WSUS plays an important role with reference to the private cloud as it is used to update the Hyper-V hosts, library servers, or any other role for compliance and remediation.

The App Controller provides a self-service experience through a web portal that can help you easily configure, deploy, and manage VMs and services across private, third-party hosters (that support Microsoft Hyper-V) and public clouds (Azure). For example, moving a VM from a private cloud to Azure, creating checkpoints, granting access, scaling out deployed services, and so on.

The App Controller has been used as a replacement of the VMM self-service portal since SC 2012 SP1. It was deprecated in the SC 2012 R2 time and finally removed in SC 2016. As noted above, you should plan Azure Pack deployment instead of current App Controller instance.

Azure Stack is a hybrid-cloud platform, bringing core public Azure services to your datacenter. These services are mostly dedicated to Azure PaaS and IaaS and help you out with building unified ecosystems between private and public clouds. Azure Stack is delivered as an integrated system, with software installed on the hardware built by partners like HPE and Cisco. Azure's familiar pay-as-you-go model is mainly being used in Azure Stack and you can stretch the same subscriptions out for both Azure and Azure Stack clouds. If you have unstable or restricted connection to Azure, you may choose to use Azure Stack in disconnected mode with a capacity model pricing package - a fixed fee annual subscription based on the number of physical cores. It's important to note that you can manage WAP VMs from Azure Stack using a special connector, though it's under review and not recommended for production use: https://aka.ms/wapconnectorazurestackdlc.
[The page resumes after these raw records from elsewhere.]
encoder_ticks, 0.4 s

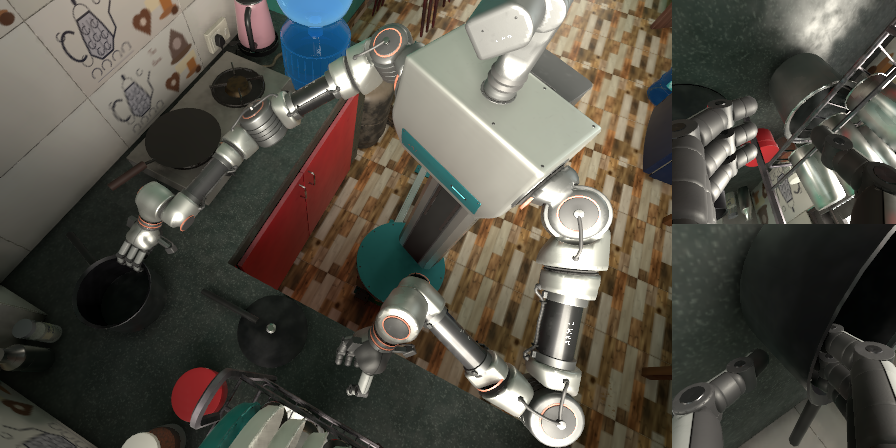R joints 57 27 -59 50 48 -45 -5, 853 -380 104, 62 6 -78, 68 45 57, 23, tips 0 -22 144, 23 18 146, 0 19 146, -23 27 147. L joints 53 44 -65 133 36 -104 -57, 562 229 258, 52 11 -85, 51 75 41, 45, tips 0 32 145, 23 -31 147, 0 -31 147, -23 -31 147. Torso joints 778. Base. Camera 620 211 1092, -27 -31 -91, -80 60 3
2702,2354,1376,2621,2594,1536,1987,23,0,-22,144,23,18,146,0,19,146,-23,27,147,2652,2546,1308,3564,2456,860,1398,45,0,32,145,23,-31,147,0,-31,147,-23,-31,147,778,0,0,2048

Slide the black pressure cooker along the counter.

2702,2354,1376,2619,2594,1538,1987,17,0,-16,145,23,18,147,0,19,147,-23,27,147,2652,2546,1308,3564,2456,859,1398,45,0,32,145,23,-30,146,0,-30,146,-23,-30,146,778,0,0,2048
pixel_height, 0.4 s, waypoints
The following table will guide you through choosing which System Center component is necessary as per your deployment:

In an enterprise deployment of VMM, it is recommended that you have a SQL Server cluster to support the HA VMM, preferably on a cluster separated from the VMM cluster. VMM 2016 supports SQL Server Always On Availability Groups. The following link will show you a good example of how to set it up: See the Configure SQL Server with AlwaysOn AGs recipe in Chapter 3, Installing VMM 2016.

As it is the best practice in an enterprise deployment, a highly available file server for hosting the VMM library shares is highly recommended as VMM does not provide a method for replicating files in the VMM library, and they need to be replicated outside of VMM.

As a suggestion, you can use the Microsoft Robocopy tool to replicate the VMM library files if you have distributed the library type.

VMM provides support for both Block level storage (Fibre Channel, iSCSI, and Serial Attached SCSI (SAS) connections) and File storage (on SMB 3.0 network shares, residing on a Windows file server or on a NAS device).

By using storage providers, VMM enables discovery, provisioning, classification, allocation, and decommissioning.

Storage classifications enable you to assign user-defined storage classifications to discovered storage pools for Quality of Service (QoS) or chargeback purposes.

In order to use this feature, you will need the SMI-S provider.

VMM 2016 can discover and communicate with SAN arrays through the Storage Management Initiative (SMI-S provider) and Storage Management Provider (SMP) provider.

If your storage is SMI-S compatible, you must install the storage provider on a separately available server (do not install on the VMM management server) and then add the provider to VMM management. Some devices come with built-in SMI-S provider and no extra are tasks required in that case. If your storage is SMP-compatible, it does not require a provider installation either.

CIM-XML is used by VMM to communicate with the underlying SMI-S providers since VMM never communicates with the SAN arrays themselves.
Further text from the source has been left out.